The Pfizer and Moderna RNA vaccines are both now approved in the USA. The Johnson & Johnson and Novavax vaccines are pending approval. To vaccinate 80% of our population with two doses of vaccine, we will need over 500 million doses of vaccine. The current goal of the Biden administration in the US is to vaccinate one million people each day for 100 days. At this rate, to vaccinate 280 million people it would take 280 days—more than 9 months. The good news is this week, on one day, 2 million vaccinations occurred. If this pace were to continue we could vaccinate everyone who wanted a vaccine in the USA in less than five months.

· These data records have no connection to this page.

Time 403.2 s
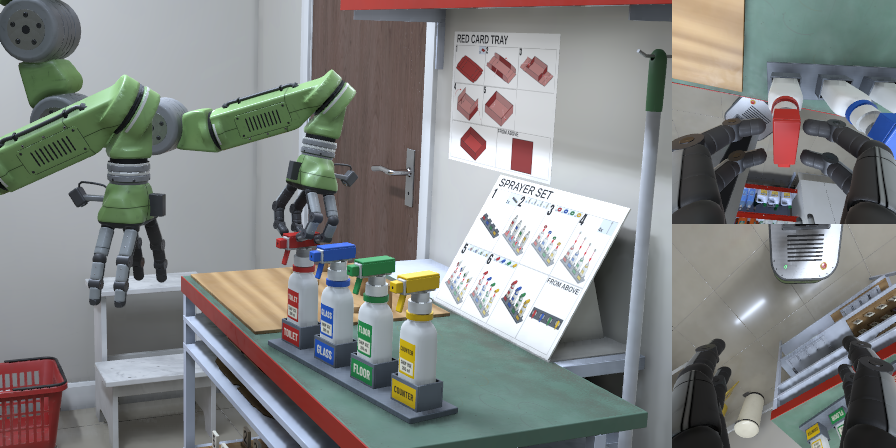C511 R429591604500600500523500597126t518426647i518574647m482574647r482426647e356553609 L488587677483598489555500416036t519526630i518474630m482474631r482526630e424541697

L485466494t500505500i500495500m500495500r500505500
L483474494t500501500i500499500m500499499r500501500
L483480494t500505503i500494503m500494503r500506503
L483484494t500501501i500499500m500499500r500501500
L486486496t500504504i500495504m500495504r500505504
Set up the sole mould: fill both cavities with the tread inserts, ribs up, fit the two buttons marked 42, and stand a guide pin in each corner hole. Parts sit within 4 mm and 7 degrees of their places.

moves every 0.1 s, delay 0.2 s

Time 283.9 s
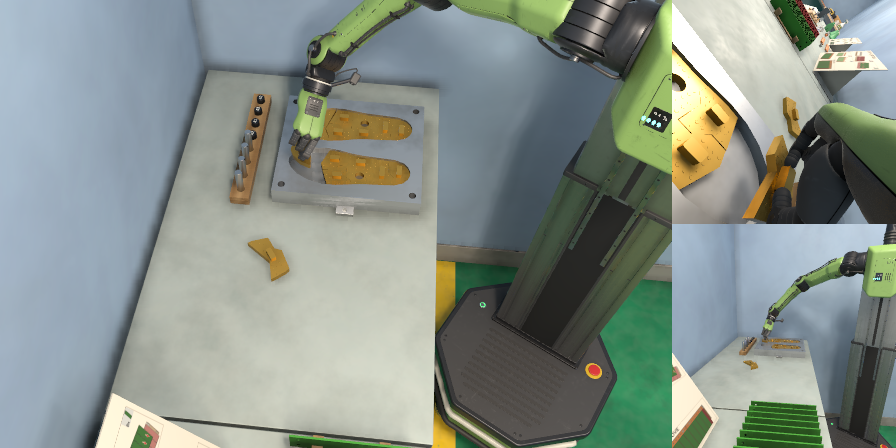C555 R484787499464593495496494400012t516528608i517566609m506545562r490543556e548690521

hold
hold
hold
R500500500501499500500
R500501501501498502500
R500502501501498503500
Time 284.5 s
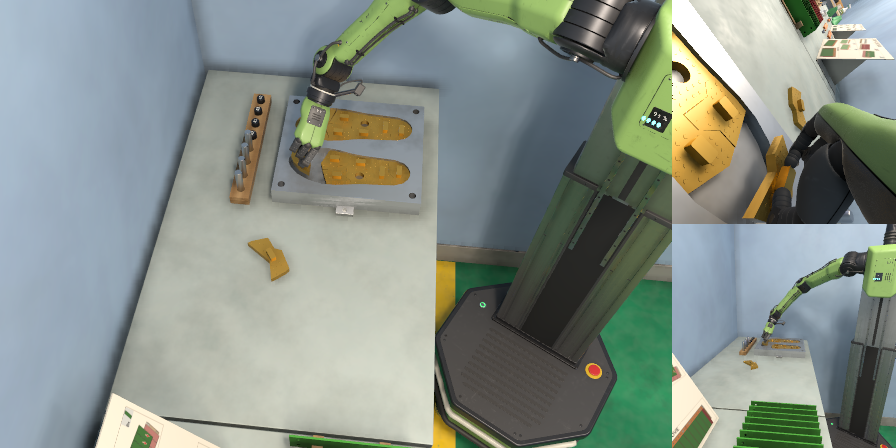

All current vaccines are based on the Chinese spike protein sequence from December 2019. Mutated isolates, as discussed above, may overtake our ability to produce vaccines and vaccinate the populace. Like Influenza vaccines, we may have to reformulate vaccines based on active, worldwide surveillance every 6 to 8 months. The FDA is currently putting together a guidance document for how to develop booster vaccines for SARS-CoV-2 mutations. We need to perform more virus isolations and perform more DNA sequencing of viruses in each country, state, populous city, and county if we are to rapidly identify new mutations. I’m more hopeful that we will have the facilities, the equipment, and the trained staff needed to perform this work. As a nation we are finally preparing to make more vaccine, new vaccines directed against mutants, and the necessary rapid tests and protective equipment needed by medical staff, first responders, and especially teachers and students. I’m hopeful we can work together on our and the world’s problems.